Tuesday, January 8, 2019

The Lady's Guide to Petticoats and Piracy by Mackenzi Lee Review

Title: The Lady’s Guide to Petticoats and Piracy
Author: Mackenzi Lee
Age Group: Teen/Young Adult
Genre: Historical Fiction
Series: The Montague Siblings, book two
Star Rating: 5 out of 5 Stars

I borrowed this book from my local library and reviewed it.

                One of my favorite books of 2017 was The Gentleman’s Guide to Vice and Virtue, so when I heard that Mackenzi Lee was writing a sequel to it, this time featuring Monty’s headstrong sister, Felicity, I was so excited. This book has been sitting in my library stack for a while, and when I realized I couldn’t renew it any more, I pushed it to the top of the stack as soon as I was finished with Outrun the Wind. This book is one of my favorites of 2018; I loved it so much.

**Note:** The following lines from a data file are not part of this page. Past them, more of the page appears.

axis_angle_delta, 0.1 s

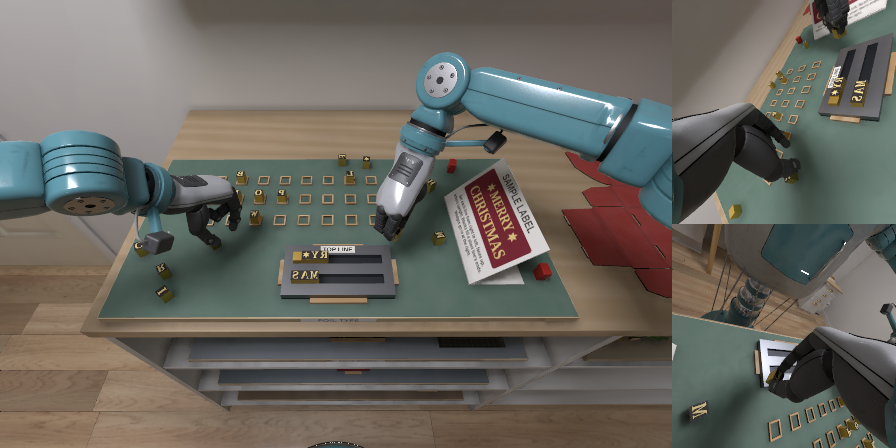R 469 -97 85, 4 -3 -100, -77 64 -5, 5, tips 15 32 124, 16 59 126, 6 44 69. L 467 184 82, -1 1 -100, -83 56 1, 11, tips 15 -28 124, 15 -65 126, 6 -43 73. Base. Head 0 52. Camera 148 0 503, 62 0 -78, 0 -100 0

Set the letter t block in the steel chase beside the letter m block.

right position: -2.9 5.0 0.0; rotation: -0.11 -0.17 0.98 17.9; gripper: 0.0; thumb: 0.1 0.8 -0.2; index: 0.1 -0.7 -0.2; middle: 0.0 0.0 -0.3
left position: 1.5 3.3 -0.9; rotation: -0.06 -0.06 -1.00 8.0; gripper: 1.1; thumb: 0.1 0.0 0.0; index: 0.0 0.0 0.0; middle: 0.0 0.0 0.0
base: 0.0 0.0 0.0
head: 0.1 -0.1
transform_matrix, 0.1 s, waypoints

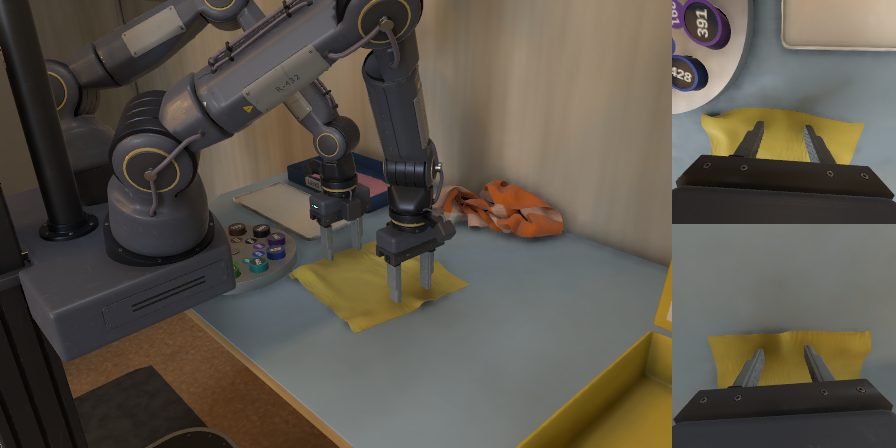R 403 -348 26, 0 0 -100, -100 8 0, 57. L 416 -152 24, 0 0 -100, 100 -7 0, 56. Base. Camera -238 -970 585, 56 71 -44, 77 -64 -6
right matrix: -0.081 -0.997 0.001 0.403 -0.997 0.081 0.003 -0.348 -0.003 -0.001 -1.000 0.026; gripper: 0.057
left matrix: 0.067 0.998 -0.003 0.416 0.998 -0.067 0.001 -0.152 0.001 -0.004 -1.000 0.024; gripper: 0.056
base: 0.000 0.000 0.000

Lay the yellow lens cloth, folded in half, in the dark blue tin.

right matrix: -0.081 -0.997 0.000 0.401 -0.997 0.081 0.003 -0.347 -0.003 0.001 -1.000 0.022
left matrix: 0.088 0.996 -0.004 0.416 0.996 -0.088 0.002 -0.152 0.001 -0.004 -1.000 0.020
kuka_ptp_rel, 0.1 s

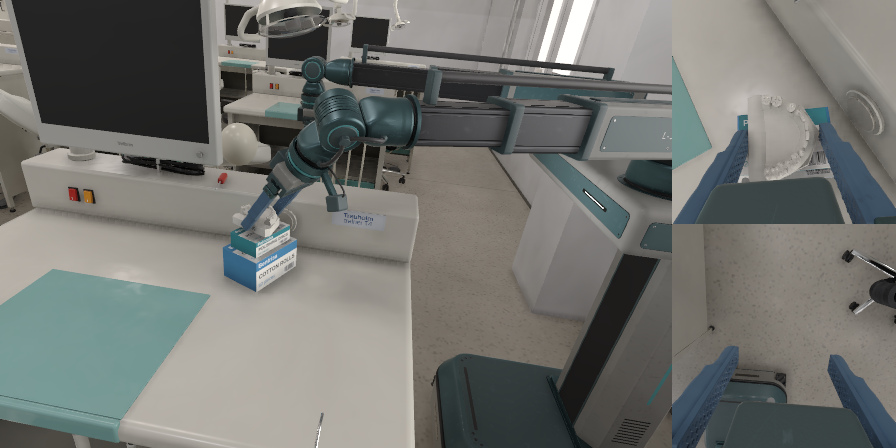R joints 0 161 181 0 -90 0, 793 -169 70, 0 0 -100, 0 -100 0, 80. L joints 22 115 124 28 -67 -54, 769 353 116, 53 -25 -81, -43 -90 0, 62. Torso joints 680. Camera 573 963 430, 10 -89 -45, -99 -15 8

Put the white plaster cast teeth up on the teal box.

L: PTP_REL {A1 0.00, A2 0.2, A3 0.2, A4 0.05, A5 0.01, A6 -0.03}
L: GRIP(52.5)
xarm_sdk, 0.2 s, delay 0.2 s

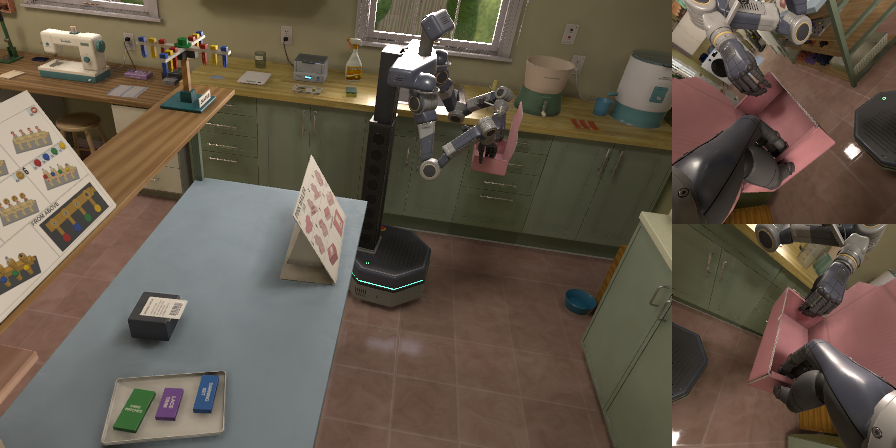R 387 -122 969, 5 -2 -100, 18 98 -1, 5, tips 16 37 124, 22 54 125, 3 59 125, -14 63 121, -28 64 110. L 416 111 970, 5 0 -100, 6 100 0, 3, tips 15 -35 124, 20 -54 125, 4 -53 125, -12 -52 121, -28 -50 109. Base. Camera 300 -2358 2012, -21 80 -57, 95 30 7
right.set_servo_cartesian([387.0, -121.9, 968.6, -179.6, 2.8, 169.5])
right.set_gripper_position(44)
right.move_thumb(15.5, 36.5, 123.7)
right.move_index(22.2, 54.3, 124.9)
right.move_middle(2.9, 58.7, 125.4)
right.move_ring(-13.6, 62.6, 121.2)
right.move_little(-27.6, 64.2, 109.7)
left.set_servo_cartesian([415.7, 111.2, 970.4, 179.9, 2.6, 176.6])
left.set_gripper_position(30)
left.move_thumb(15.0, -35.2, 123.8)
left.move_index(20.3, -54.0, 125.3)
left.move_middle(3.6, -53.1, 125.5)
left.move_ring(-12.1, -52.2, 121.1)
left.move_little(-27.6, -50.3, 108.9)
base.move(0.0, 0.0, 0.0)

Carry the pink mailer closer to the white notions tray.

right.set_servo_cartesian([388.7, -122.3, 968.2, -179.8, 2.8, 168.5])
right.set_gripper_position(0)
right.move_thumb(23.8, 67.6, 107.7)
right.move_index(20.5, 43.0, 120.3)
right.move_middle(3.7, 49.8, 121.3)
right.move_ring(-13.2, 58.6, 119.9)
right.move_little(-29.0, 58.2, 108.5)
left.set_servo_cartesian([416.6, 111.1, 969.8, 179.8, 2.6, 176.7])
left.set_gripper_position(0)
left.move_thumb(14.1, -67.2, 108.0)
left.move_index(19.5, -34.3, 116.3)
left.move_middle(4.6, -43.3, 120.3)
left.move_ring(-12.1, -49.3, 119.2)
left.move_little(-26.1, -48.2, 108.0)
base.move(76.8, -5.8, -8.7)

Full of hilarity, swashbuckling pirates, adventures that lead across the globe, dark secrets, and new friends, I didn’t realize just how much I missed Felicity, Monty, and Percy until I was plunged into their world once more. I finished the book in three days; I was that invested. It’s very bittersweet for me; I didn’t want to say goodbye to the friends I’d made in this book, familiar and otherwise.
Felicity Montague is a woman who seems to want too much. She longs to be a doctor, despite the medical field being closed off to her because of her sex. She knows what is expected of her: to marry, have children, and keep a wealthy man’s house, but she doesn’t care about convention or the society she was born into; all she wants is to follow her dream. When she is offered a chance to meet her idol, Alexander Platt, she leaps at the chance, and soon finds herself mixed up with most unsavory folk: pirates, scientists with secrets, magical creatures, and along the way, she discovers more about herself than she could’ve ever realized, and that it might take help in order to become a renowned physician.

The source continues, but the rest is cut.